Model & Strategy

Remuseum drives innovation in U.S. art museums by supporting leaders through research, convenings, and catalytic initiatives. Focusing on relevance, governance, and financial sustainability, Remuseum empowers directors, educators, curators, and trustees to create new models that help museums better serve and fulfill their public missions. Remuseum has directly and deeply engaged directors of nearly 40 leading U.S. museums in their work.

The Problem
Museums serve as repositories of history and custodians of culture, providing invaluable spaces for unique learning opportunities. However, today’s American art museums perpetuate legacy systems built around object acquisition, accumulation, and preservation over public engagement. Rewarded by continued dramatic growth in collection size, museums work toward that goal, allocating budgets and resources aligned to obtaining and preserving objects. As a result, museums have shifted away from their public-serving missions.

Museums have unclear data and incentives, antiquated policies of governance, and misaligned budgets for their resources. Despite significant growth in objects owned in the last 40 years, there has been no corresponding growth in adult public attendance (rather a decline from 26% in 2002 to 18% in 2022). In addition, only 17% of museums disclose the number of annual visitors and consolidated financial statements. Museums have policies that require them to use proceeds to reinvest into buying more objects and preserve their collections at exorbitant costs (approximately 60% of annual operating expenses).

The Solution
Remuseum is a capacity-building entity focused on helping museums and their leaders — directors and trustees — move toward the democratization of information and assets. Remuseum is creating a powerful new social movement, using data, to hold arts and culture institutions accountable to their 501(c)(3) public charity status of serving the public good. By collecting and publishing data about where museums spend their money and how much the public interacts with their art, Remuseum’s transparency efforts aim to encourage these institutions to rebalance incentives, norms, and budgets, driving them to better fulfill their stated public missions.

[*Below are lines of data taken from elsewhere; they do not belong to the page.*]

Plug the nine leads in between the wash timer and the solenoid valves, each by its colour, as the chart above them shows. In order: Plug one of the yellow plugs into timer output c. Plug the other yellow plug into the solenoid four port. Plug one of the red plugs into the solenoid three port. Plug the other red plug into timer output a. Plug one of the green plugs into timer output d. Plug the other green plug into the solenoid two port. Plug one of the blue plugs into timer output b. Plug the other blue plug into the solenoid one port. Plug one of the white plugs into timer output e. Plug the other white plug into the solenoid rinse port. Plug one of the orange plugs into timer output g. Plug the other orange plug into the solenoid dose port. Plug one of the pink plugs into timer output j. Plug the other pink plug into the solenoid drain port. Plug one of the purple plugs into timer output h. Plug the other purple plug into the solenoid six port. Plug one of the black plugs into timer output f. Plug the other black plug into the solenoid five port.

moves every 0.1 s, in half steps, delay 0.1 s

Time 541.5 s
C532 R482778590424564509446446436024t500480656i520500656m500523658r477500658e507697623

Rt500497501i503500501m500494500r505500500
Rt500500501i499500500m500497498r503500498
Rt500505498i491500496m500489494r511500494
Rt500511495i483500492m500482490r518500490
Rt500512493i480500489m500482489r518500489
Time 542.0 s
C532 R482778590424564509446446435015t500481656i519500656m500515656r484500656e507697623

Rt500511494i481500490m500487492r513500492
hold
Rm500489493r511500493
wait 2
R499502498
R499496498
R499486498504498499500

By providing decision-makers and the public access to relevant data, Remuseum challenges the culture of privacy in museums. Their research focuses on recentering museums to public-centered missions, using data from the Association of Art Museum Directors and Form 990s to document and analyze museum performance. Using this information, Remuseum has created the first non-proprietary database on the operations of 153 major museums and developed a tool to measure and rank their effectiveness in delivering on public-facing missions. Key metrics, including visitor numbers, financial data, and program spending, are tracked and shared publicly.

 

At a Glance
Founded: 2022
Founder & Executive Director: Stephen Reily
Arts & Culture
Location of work: United States
Remuseum
Bentonville, AR
Museum missions and transparency
Meet Stephen Reily

Stephen is an attorney and entrepreneur who served as director of the Speed Art Museum in Louisville, Kentucky, from 2017 to 2021. He currently serves on the boards of the Creative Capital Foundation and the American Federation of Arts. A graduate of Yale College and Stanford Law School, Stephen clerked for U.S. Supreme Court Justice John Paul Stevens before beginning his career as an entrepreneur, co-founding IMC Licensing, a global leader in brand licensing that has generated over $6 billion in consumer product sales for the Fortune 500 brands it represents.

Impact

In December 2023, Remuseum gathered leaders and organizations exploring new business models and opportunities with the capacity to generate greater revenue and greater relevance for their work.

Remuseum has produced the first non-proprietary database on the operations and impact of 153 major American art museums.